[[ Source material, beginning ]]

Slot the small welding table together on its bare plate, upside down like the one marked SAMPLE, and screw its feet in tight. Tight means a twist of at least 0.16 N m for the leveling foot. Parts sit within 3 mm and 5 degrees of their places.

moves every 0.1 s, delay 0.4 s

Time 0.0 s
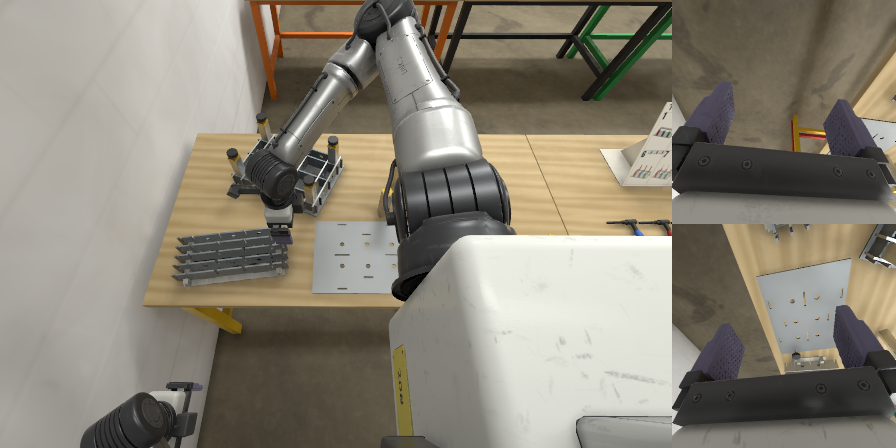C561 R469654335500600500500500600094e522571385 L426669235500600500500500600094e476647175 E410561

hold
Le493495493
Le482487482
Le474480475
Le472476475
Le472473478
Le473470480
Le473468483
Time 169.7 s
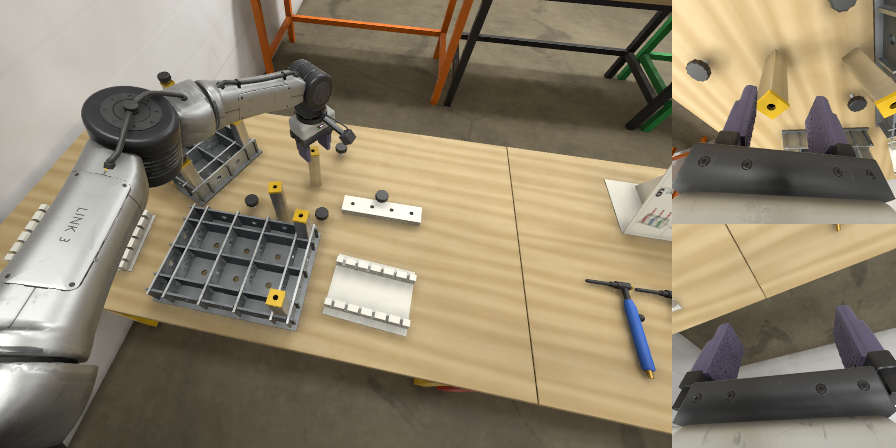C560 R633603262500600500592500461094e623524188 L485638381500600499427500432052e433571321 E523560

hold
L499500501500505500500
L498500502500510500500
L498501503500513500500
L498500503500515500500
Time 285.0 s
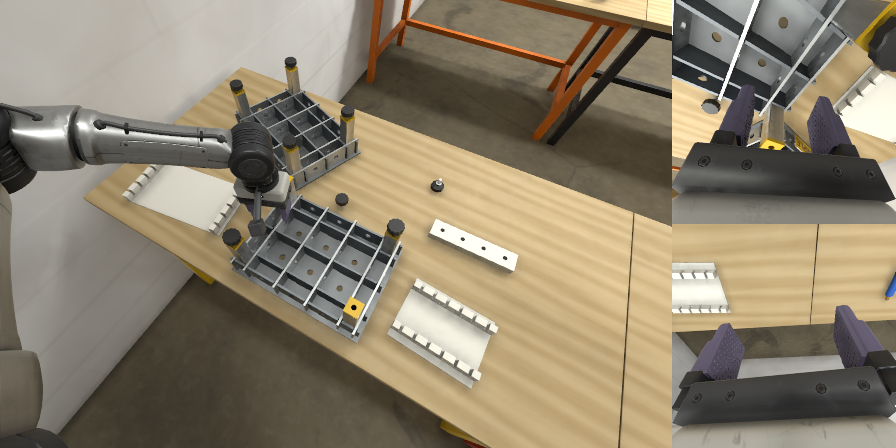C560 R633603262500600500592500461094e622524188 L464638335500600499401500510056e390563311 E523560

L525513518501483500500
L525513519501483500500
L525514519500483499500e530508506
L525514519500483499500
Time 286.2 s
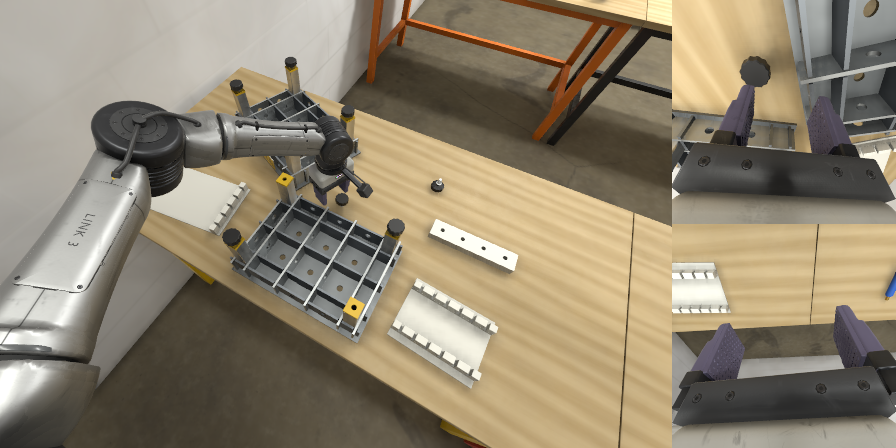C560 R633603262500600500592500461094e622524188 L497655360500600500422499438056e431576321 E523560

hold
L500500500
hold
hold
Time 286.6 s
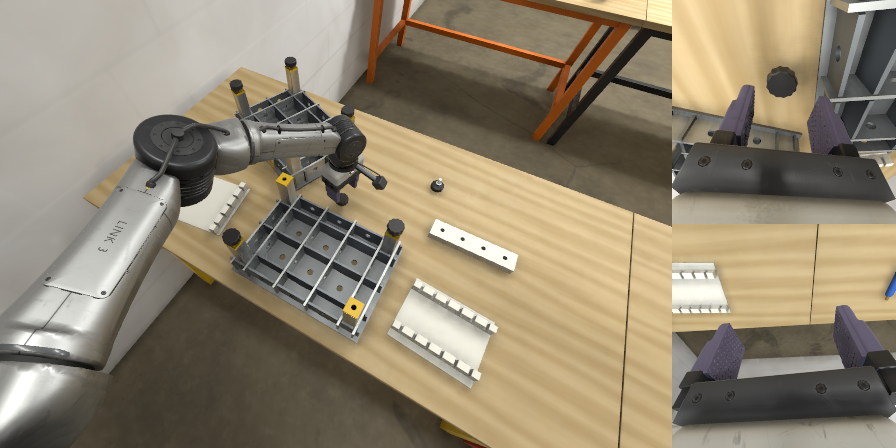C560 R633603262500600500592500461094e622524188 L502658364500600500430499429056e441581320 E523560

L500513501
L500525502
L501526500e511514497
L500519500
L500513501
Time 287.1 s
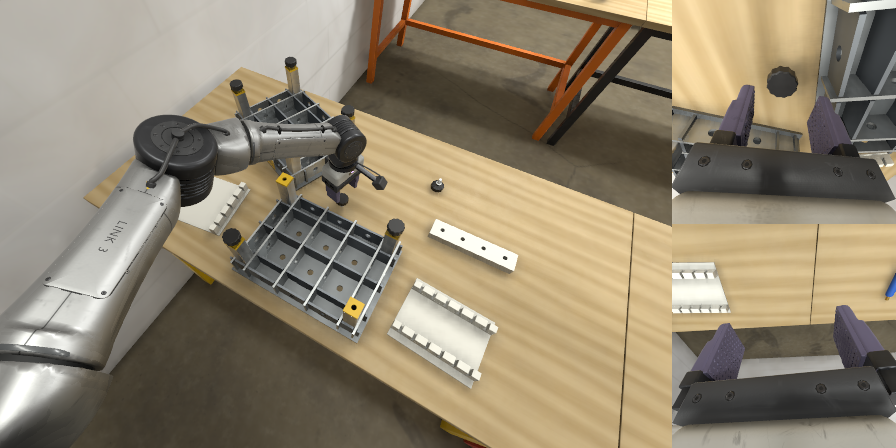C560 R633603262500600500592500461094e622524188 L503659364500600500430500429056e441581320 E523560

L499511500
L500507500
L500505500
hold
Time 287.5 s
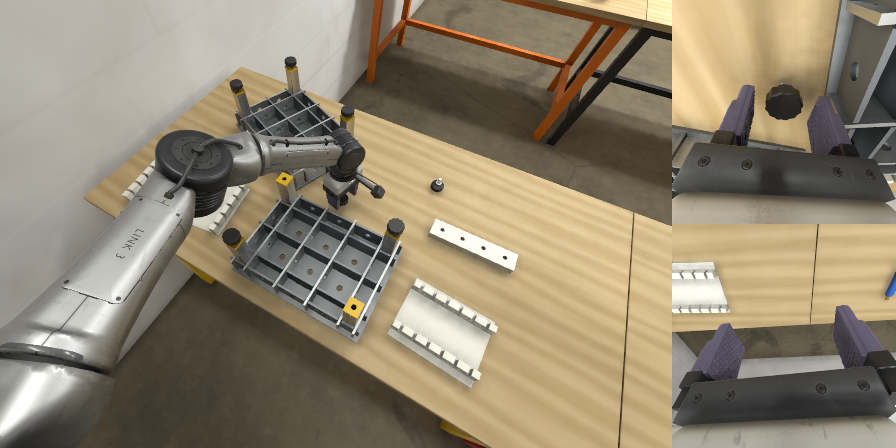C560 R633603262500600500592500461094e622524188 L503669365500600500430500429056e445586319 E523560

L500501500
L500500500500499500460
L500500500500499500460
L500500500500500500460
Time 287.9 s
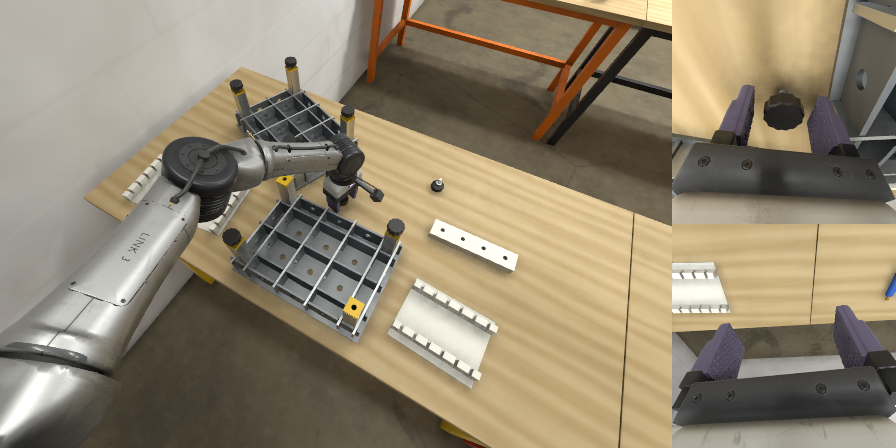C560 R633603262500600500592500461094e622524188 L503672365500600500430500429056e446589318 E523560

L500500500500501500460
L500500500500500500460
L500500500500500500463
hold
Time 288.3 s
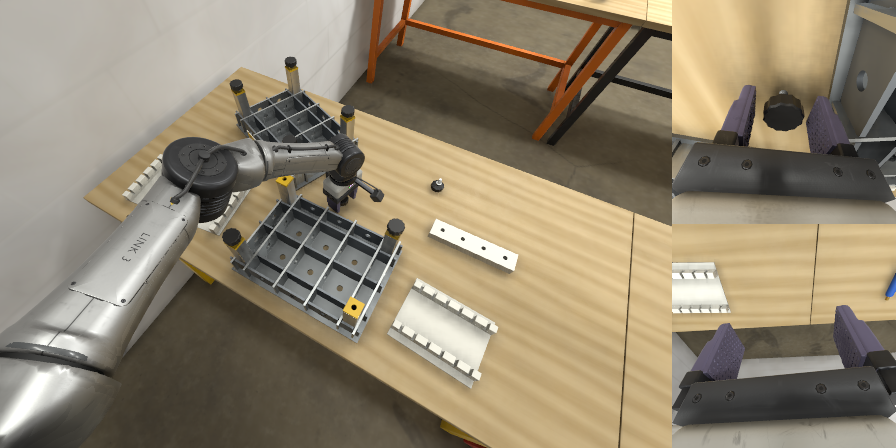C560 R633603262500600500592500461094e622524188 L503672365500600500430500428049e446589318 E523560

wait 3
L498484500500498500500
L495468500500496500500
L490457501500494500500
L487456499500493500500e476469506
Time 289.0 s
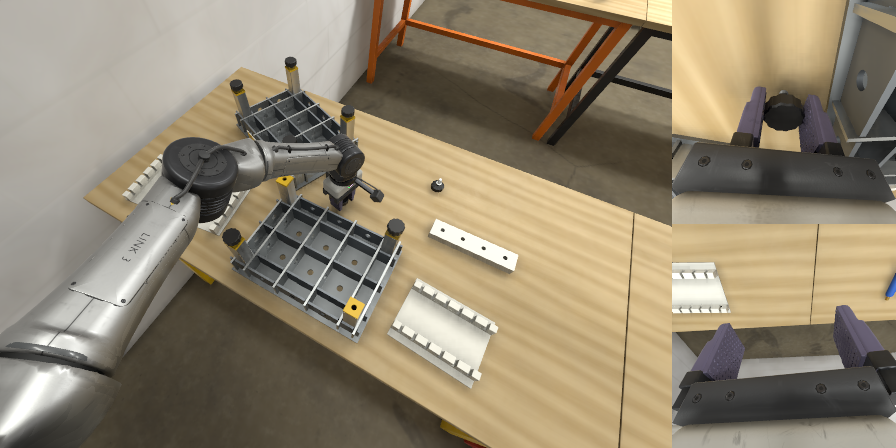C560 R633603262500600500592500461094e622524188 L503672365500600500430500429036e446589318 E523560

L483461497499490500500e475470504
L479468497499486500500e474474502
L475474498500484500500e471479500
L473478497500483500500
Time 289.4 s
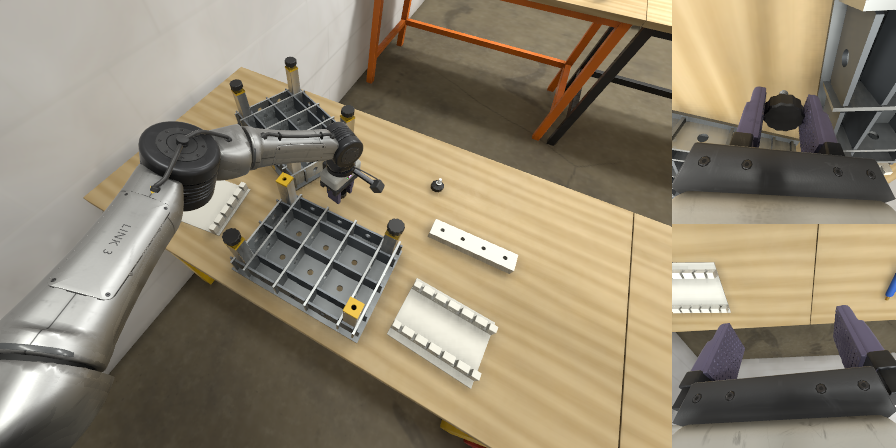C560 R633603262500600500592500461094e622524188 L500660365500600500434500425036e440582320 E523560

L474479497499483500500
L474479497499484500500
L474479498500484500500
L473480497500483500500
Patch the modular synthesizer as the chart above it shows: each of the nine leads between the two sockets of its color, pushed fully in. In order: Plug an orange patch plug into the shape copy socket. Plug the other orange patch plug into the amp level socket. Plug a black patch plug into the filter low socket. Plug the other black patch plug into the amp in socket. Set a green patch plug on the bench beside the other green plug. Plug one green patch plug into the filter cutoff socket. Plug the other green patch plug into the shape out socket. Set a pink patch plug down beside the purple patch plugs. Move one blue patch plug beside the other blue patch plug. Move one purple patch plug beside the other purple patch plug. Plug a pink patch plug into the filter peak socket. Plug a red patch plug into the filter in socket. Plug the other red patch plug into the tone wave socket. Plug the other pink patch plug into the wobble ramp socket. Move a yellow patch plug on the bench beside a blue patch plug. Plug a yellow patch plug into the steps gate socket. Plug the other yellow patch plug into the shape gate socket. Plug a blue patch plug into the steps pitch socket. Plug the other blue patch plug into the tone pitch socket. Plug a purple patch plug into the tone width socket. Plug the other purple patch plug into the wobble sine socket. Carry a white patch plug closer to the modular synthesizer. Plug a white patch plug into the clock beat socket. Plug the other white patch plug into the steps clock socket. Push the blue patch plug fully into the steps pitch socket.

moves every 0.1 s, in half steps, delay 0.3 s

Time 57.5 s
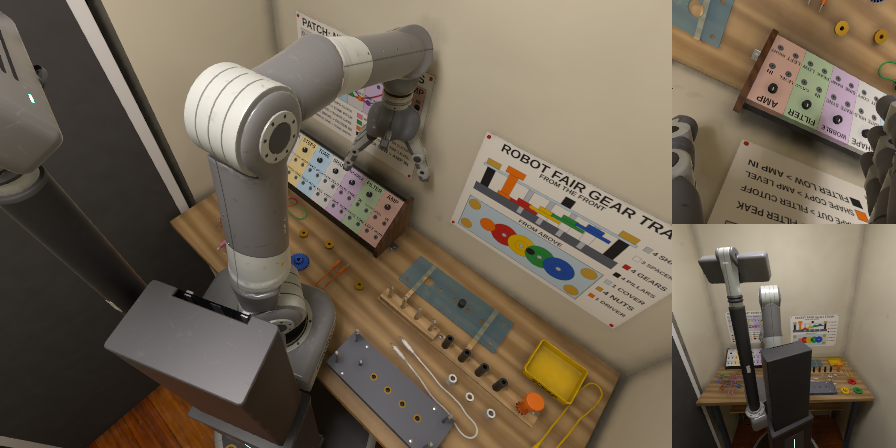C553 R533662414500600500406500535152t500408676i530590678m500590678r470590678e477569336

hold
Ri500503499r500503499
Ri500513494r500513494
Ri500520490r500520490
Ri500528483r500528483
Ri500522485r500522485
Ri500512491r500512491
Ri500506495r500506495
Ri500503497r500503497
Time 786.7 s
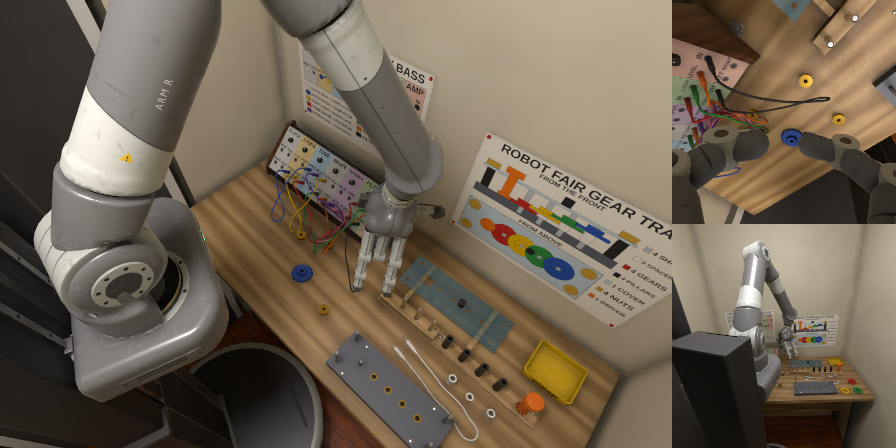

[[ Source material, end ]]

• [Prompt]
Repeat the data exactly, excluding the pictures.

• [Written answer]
Slot the small welding table together on its bare plate, upside down like the one marked SAMPLE, and screw its feet in tight. Tight means a twist of at least 0.16 N m for the leveling foot. Parts sit within 3 mm and 5 degrees of their places.

moves every 0.1 s, delay 0.4 s

Time 0.0 s
C561 R469654335500600500500500600094e522571385 L426669235500600500500500600094e476647175 E410561

hold
Le493495493
Le482487482
Le474480475
Le472476475
Le472473478
Le473470480
Le473468483
Time 169.7 s
C560 R633603262500600500592500461094e623524188 L485638381500600499427500432052e433571321 E523560

hold
L499500501500505500500
L498500502500510500500
L498501503500513500500
L498500503500515500500
Time 285.0 s
C560 R633603262500600500592500461094e622524188 L464638335500600499401500510056e390563311 E523560

L525513518501483500500
L525513519501483500500
L525514519500483499500e530508506
L525514519500483499500
Time 286.2 s
C560 R633603262500600500592500461094e622524188 L497655360500600500422499438056e431576321 E523560

hold
L500500500
hold
hold
Time 286.6 s
C560 R633603262500600500592500461094e622524188 L502658364500600500430499429056e441581320 E523560

L500513501
L500525502
L501526500e511514497
L500519500
L500513501
Time 287.1 s
C560 R633603262500600500592500461094e622524188 L503659364500600500430500429056e441581320 E523560

L499511500
L500507500
L500505500
hold
Time 287.5 s
C560 R633603262500600500592500461094e622524188 L503669365500600500430500429056e445586319 E523560

L500501500
L500500500500499500460
L500500500500499500460
L500500500500500500460
Time 287.9 s
C560 R633603262500600500592500461094e622524188 L503672365500600500430500429056e446589318 E523560

L500500500500501500460
L500500500500500500460
L500500500500500500463
hold
Time 288.3 s
C560 R633603262500600500592500461094e622524188 L503672365500600500430500428049e446589318 E523560

wait 3
L498484500500498500500
L495468500500496500500
L490457501500494500500
L487456499500493500500e476469506
Time 289.0 s
C560 R633603262500600500592500461094e622524188 L503672365500600500430500429036e446589318 E523560

L483461497499490500500e475470504
L479468497499486500500e474474502
L475474498500484500500e471479500
L473478497500483500500
Time 289.4 s
C560 R633603262500600500592500461094e622524188 L500660365500600500434500425036e440582320 E523560

L474479497499483500500
L474479497499484500500
L474479498500484500500
L473480497500483500500
Patch the modular synthesizer as the chart above it shows: each of the nine leads between the two sockets of its color, pushed fully in. In order: Plug an orange patch plug into the shape copy socket. Plug the other orange patch plug into the amp level socket. Plug a black patch plug into the filter low socket. Plug the other black patch plug into the amp in socket. Set a green patch plug on the bench beside the other green plug. Plug one green patch plug into the filter cutoff socket. Plug the other green patch plug into the shape out socket. Set a pink patch plug down beside the purple patch plugs. Move one blue patch plug beside the other blue patch plug. Move one purple patch plug beside the other purple patch plug. Plug a pink patch plug into the filter peak socket. Plug a red patch plug into the filter in socket. Plug the other red patch plug into the tone wave socket. Plug the other pink patch plug into the wobble ramp socket. Move a yellow patch plug on the bench beside a blue patch plug. Plug a yellow patch plug into the steps gate socket. Plug the other yellow patch plug into the shape gate socket. Plug a blue patch plug into the steps pitch socket. Plug the other blue patch plug into the tone pitch socket. Plug a purple patch plug into the tone width socket. Plug the other purple patch plug into the wobble sine socket. Carry a white patch plug closer to the modular synthesizer. Plug a white patch plug into the clock beat socket. Plug the other white patch plug into the steps clock socket. Push the blue patch plug fully into the steps pitch socket.

moves every 0.1 s, in half steps, delay 0.3 s

Time 57.5 s
C553 R533662414500600500406500535152t500408676i530590678m500590678r470590678e477569336

hold
Ri500503499r500503499
Ri500513494r500513494
Ri500520490r500520490
Ri500528483r500528483
Ri500522485r500522485
Ri500512491r500512491
Ri500506495r500506495
Ri500503497r500503497
Time 786.7 s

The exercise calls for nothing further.